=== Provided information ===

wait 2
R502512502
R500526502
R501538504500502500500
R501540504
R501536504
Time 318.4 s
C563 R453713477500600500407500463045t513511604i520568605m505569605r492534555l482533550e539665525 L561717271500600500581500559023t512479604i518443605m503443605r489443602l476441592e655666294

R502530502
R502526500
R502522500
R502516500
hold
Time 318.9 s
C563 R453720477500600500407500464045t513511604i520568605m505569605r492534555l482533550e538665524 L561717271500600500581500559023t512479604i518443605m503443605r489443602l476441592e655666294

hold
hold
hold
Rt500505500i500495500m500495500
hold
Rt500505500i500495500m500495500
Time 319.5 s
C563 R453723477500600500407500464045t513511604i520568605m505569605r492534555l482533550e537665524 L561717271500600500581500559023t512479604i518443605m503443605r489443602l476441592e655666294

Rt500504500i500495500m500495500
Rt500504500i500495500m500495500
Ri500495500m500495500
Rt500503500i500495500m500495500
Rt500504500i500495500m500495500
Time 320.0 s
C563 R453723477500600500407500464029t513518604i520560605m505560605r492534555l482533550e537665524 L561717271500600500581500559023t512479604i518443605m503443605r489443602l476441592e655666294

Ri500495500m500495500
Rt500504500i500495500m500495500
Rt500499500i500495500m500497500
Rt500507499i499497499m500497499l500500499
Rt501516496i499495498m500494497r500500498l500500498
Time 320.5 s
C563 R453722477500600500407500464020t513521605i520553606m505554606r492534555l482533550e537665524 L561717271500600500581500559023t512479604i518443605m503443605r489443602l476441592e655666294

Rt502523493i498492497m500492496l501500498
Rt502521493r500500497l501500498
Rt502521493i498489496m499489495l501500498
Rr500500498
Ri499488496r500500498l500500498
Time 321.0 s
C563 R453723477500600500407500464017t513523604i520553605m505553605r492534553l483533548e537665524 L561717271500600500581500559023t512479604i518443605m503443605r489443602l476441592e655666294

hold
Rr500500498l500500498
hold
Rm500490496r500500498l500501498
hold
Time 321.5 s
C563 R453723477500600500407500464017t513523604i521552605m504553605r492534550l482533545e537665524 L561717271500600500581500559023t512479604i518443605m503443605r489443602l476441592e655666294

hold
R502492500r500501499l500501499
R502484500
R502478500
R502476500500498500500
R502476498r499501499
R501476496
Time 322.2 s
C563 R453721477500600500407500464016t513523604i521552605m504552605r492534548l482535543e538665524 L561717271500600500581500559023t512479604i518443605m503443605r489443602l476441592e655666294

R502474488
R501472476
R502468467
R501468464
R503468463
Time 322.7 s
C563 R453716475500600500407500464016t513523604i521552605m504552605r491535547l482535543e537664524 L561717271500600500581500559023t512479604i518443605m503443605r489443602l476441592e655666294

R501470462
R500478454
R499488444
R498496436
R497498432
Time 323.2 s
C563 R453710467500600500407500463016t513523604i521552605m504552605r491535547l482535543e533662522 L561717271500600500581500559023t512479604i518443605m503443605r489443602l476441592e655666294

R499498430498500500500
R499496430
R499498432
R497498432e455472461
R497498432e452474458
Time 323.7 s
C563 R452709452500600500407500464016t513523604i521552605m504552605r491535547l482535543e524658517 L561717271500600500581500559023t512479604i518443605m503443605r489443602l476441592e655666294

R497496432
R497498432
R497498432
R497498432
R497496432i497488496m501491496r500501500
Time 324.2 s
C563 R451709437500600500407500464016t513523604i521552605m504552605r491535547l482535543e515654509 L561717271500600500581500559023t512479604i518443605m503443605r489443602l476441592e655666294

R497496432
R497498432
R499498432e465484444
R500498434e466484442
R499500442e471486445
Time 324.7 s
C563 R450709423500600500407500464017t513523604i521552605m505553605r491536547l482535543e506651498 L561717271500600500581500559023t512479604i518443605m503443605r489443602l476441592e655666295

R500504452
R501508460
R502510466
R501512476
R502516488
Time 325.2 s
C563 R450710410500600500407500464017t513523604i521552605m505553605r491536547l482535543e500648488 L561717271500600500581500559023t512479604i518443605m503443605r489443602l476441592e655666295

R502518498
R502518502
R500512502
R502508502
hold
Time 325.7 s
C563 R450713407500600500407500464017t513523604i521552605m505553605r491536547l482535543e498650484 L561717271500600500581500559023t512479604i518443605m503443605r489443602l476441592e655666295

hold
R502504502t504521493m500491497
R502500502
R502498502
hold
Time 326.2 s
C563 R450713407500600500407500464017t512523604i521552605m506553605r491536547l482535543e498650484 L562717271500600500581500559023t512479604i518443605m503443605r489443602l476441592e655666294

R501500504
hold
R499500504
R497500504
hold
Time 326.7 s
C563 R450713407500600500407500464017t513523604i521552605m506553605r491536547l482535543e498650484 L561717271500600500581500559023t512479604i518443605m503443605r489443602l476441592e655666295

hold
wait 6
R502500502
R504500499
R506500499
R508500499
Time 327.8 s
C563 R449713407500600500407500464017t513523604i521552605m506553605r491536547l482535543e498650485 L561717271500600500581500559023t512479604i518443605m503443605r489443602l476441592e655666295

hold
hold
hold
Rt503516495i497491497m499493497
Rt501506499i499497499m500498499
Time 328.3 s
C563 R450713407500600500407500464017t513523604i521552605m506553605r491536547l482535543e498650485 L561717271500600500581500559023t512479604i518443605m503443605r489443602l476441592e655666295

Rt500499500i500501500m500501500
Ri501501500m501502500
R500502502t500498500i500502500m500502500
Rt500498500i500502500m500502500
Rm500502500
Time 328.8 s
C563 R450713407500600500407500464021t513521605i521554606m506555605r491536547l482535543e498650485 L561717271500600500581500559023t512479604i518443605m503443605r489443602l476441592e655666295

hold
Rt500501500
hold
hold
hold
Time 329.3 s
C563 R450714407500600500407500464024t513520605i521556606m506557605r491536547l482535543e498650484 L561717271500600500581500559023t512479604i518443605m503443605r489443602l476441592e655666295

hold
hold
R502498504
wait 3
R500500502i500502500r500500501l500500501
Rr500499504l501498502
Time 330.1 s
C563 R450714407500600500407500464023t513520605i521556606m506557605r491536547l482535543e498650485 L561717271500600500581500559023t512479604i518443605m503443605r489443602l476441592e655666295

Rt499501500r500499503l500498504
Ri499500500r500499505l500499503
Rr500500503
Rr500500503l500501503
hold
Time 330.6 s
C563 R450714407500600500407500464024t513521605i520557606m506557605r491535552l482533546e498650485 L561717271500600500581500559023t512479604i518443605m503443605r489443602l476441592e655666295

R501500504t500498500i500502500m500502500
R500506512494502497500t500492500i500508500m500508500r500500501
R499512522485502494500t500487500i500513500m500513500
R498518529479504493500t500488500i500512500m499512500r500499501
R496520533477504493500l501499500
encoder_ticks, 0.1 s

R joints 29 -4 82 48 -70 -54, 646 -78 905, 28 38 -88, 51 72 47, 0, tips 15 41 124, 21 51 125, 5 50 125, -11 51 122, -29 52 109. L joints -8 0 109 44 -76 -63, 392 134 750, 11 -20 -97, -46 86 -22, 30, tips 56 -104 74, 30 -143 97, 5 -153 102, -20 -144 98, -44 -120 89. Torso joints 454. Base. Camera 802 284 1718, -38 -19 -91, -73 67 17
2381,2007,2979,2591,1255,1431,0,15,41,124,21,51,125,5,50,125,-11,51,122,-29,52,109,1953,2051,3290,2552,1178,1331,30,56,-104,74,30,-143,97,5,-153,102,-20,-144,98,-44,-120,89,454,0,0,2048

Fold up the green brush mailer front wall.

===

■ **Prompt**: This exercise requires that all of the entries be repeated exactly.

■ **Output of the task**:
wait 2
R502512502
R500526502
R501538504500502500500
R501540504
R501536504
Time 318.4 s
C563 R453713477500600500407500463045t513511604i520568605m505569605r492534555l482533550e539665525 L561717271500600500581500559023t512479604i518443605m503443605r489443602l476441592e655666294

R502530502
R502526500
R502522500
R502516500
hold
Time 318.9 s
C563 R453720477500600500407500464045t513511604i520568605m505569605r492534555l482533550e538665524 L561717271500600500581500559023t512479604i518443605m503443605r489443602l476441592e655666294

hold
hold
hold
Rt500505500i500495500m500495500
hold
Rt500505500i500495500m500495500
Time 319.5 s
C563 R453723477500600500407500464045t513511604i520568605m505569605r492534555l482533550e537665524 L561717271500600500581500559023t512479604i518443605m503443605r489443602l476441592e655666294

Rt500504500i500495500m500495500
Rt500504500i500495500m500495500
Ri500495500m500495500
Rt500503500i500495500m500495500
Rt500504500i500495500m500495500
Time 320.0 s
C563 R453723477500600500407500464029t513518604i520560605m505560605r492534555l482533550e537665524 L561717271500600500581500559023t512479604i518443605m503443605r489443602l476441592e655666294

Ri500495500m500495500
Rt500504500i500495500m500495500
Rt500499500i500495500m500497500
Rt500507499i499497499m500497499l500500499
Rt501516496i499495498m500494497r500500498l500500498
Time 320.5 s
C563 R453722477500600500407500464020t513521605i520553606m505554606r492534555l482533550e537665524 L561717271500600500581500559023t512479604i518443605m503443605r489443602l476441592e655666294

Rt502523493i498492497m500492496l501500498
Rt502521493r500500497l501500498
Rt502521493i498489496m499489495l501500498
Rr500500498
Ri499488496r500500498l500500498
Time 321.0 s
C563 R453723477500600500407500464017t513523604i520553605m505553605r492534553l483533548e537665524 L561717271500600500581500559023t512479604i518443605m503443605r489443602l476441592e655666294

hold
Rr500500498l500500498
hold
Rm500490496r500500498l500501498
hold
Time 321.5 s
C563 R453723477500600500407500464017t513523604i521552605m504553605r492534550l482533545e537665524 L561717271500600500581500559023t512479604i518443605m503443605r489443602l476441592e655666294

hold
R502492500r500501499l500501499
R502484500
R502478500
R502476500500498500500
R502476498r499501499
R501476496
Time 322.2 s
C563 R453721477500600500407500464016t513523604i521552605m504552605r492534548l482535543e538665524 L561717271500600500581500559023t512479604i518443605m503443605r489443602l476441592e655666294

R502474488
R501472476
R502468467
R501468464
R503468463
Time 322.7 s
C563 R453716475500600500407500464016t513523604i521552605m504552605r491535547l482535543e537664524 L561717271500600500581500559023t512479604i518443605m503443605r489443602l476441592e655666294

R501470462
R500478454
R499488444
R498496436
R497498432
Time 323.2 s
C563 R453710467500600500407500463016t513523604i521552605m504552605r491535547l482535543e533662522 L561717271500600500581500559023t512479604i518443605m503443605r489443602l476441592e655666294

R499498430498500500500
R499496430
R499498432
R497498432e455472461
R497498432e452474458
Time 323.7 s
C563 R452709452500600500407500464016t513523604i521552605m504552605r491535547l482535543e524658517 L561717271500600500581500559023t512479604i518443605m503443605r489443602l476441592e655666294

R497496432
R497498432
R497498432
R497498432
R497496432i497488496m501491496r500501500
Time 324.2 s
C563 R451709437500600500407500464016t513523604i521552605m504552605r491535547l482535543e515654509 L561717271500600500581500559023t512479604i518443605m503443605r489443602l476441592e655666294

R497496432
R497498432
R499498432e465484444
R500498434e466484442
R499500442e471486445
Time 324.7 s
C563 R450709423500600500407500464017t513523604i521552605m505553605r491536547l482535543e506651498 L561717271500600500581500559023t512479604i518443605m503443605r489443602l476441592e655666295

R500504452
R501508460
R502510466
R501512476
R502516488
Time 325.2 s
C563 R450710410500600500407500464017t513523604i521552605m505553605r491536547l482535543e500648488 L561717271500600500581500559023t512479604i518443605m503443605r489443602l476441592e655666295

R502518498
R502518502
R500512502
R502508502
hold
Time 325.7 s
C563 R450713407500600500407500464017t513523604i521552605m505553605r491536547l482535543e498650484 L561717271500600500581500559023t512479604i518443605m503443605r489443602l476441592e655666295

hold
R502504502t504521493m500491497
R502500502
R502498502
hold
Time 326.2 s
C563 R450713407500600500407500464017t512523604i521552605m506553605r491536547l482535543e498650484 L562717271500600500581500559023t512479604i518443605m503443605r489443602l476441592e655666294

R501500504
hold
R499500504
R497500504
hold
Time 326.7 s
C563 R450713407500600500407500464017t513523604i521552605m506553605r491536547l482535543e498650484 L561717271500600500581500559023t512479604i518443605m503443605r489443602l476441592e655666295

hold
wait 6
R502500502
R504500499
R506500499
R508500499
Time 327.8 s
C563 R449713407500600500407500464017t513523604i521552605m506553605r491536547l482535543e498650485 L561717271500600500581500559023t512479604i518443605m503443605r489443602l476441592e655666295

hold
hold
hold
Rt503516495i497491497m499493497
Rt501506499i499497499m500498499
Time 328.3 s
C563 R450713407500600500407500464017t513523604i521552605m506553605r491536547l482535543e498650485 L561717271500600500581500559023t512479604i518443605m503443605r489443602l476441592e655666295

Rt500499500i500501500m500501500
Ri501501500m501502500
R500502502t500498500i500502500m500502500
Rt500498500i500502500m500502500
Rm500502500
Time 328.8 s
C563 R450713407500600500407500464021t513521605i521554606m506555605r491536547l482535543e498650485 L561717271500600500581500559023t512479604i518443605m503443605r489443602l476441592e655666295

hold
Rt500501500
hold
hold
hold
Time 329.3 s
C563 R450714407500600500407500464024t513520605i521556606m506557605r491536547l482535543e498650484 L561717271500600500581500559023t512479604i518443605m503443605r489443602l476441592e655666295

hold
hold
R502498504
wait 3
R500500502i500502500r500500501l500500501
Rr500499504l501498502
Time 330.1 s
C563 R450714407500600500407500464023t513520605i521556606m506557605r491536547l482535543e498650485 L561717271500600500581500559023t512479604i518443605m503443605r489443602l476441592e655666295

Rt499501500r500499503l500498504
Ri499500500r500499505l500499503
Rr500500503
Rr500500503l500501503
hold
Time 330.6 s
C563 R450714407500600500407500464024t513521605i520557606m506557605r491535552l482533546e498650485 L561717271500600500581500559023t512479604i518443605m503443605r489443602l476441592e655666295

R501500504t500498500i500502500m500502500
R500506512494502497500t500492500i500508500m500508500r500500501
R499512522485502494500t500487500i500513500m500513500
R498518529479504493500t500488500i500512500m499512500r500499501
R496520533477504493500l501499500
encoder_ticks, 0.1 s

R joints 29 -4 82 48 -70 -54, 646 -78 905, 28 38 -88, 51 72 47, 0, tips 15 41 124, 21 51 125, 5 50 125, -11 51 122, -29 52 109. L joints -8 0 109 44 -76 -63, 392 134 750, 11 -20 -97, -46 86 -22, 30, tips 56 -104 74, 30 -143 97, 5 -153 102, -20 -144 98, -44 -120 89. Torso joints 454. Base. Camera 802 284 1718, -38 -19 -91, -73 67 17
2381,2007,2979,2591,1255,1431,0,15,41,124,21,51,125,5,50,125,-11,51,122,-29,52,109,1953,2051,3290,2552,1178,1331,30,56,-104,74,30,-143,97,5,-153,102,-20,-144,98,-44,-120,89,454,0,0,2048

Fold up the green brush mailer front wall.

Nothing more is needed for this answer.